Let's take a different, more
potentially verifiable scenario. I tell you there are butterflies at the North Pole. I tell you this because I heard it somewhere else. I don't know for sure that there are butterflies there; I haven't bothered to do any of my own research, and since I've never been to the North Pole physically, I can't verify it empirically (although I could). So theoretically, I don't
know that there are butterflies in the North Pole; however, I also don't know that there aren't. I've come into a state of mind where, for some reason or other, I genuinely believe there are butterflies at the North Pole. Nothing I've told you is a lie, despite the fact that it might be misinformation. There is certainly a situation that transpired, and it certainly had specific and potentially verifiable circumstances and details; but no one can lie about it unless they actually had knowledge of those original details, and this is where your accusation of "lying" comes under scrutiny.

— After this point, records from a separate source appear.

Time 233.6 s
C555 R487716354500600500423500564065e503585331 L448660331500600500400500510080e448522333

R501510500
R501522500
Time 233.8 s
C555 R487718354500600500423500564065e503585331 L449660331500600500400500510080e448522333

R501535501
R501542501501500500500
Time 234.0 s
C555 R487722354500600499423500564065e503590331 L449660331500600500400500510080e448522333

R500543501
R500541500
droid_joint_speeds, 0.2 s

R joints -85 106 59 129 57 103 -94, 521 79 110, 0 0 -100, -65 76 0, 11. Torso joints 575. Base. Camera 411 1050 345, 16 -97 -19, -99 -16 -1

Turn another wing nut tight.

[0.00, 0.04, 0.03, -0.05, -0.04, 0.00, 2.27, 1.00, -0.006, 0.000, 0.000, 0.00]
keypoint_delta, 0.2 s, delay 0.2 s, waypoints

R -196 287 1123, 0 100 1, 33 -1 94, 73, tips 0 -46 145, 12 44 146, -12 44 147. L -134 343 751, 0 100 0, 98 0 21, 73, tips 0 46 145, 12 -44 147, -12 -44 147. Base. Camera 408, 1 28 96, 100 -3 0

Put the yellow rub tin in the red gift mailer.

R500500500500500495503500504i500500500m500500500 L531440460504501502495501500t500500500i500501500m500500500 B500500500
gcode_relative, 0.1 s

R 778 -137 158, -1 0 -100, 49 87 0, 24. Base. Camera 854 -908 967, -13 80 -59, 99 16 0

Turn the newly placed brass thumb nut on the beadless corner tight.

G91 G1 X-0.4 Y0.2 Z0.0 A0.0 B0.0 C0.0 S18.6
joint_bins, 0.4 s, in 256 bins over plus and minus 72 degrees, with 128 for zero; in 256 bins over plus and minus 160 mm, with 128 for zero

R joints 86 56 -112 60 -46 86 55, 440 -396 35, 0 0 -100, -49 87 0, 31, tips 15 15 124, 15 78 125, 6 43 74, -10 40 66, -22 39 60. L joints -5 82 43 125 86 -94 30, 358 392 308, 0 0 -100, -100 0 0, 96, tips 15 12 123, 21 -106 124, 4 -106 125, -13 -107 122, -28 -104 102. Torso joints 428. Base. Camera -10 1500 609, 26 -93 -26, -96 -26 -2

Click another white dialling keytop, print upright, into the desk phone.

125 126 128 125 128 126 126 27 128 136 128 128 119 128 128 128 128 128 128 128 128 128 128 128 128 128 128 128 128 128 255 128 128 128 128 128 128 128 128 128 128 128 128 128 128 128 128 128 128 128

In order for there to be a lie about butterflies at the North Pole, or my love of spinach, someone had to originally know a specific fact and then state otherwise. A lie is intentionally misleading; it is deceptive. I've no doubt that people do lie; but I have a serious doubt that
Zero Dark Thirty is someone's "lie." It did not come from an original source, it is a derivative representation of some purportedly real action that will likely never be reduced back to its source simply because many of your so-called "liars" did not even know what they were saying. It is almost impossible that a single, or small group of people who know the truth in some obscure corner of the military had a direct hand in facilitating the movie that was
Zero Dark Thirty. The officers and personnel who let them read the partially classified documents likely had no idea what lay behind the blacked-out sections.
Your desire to call it a lie suggests that we can identify a far more malicious and intentionally deceptive group of people at its center than is actually there.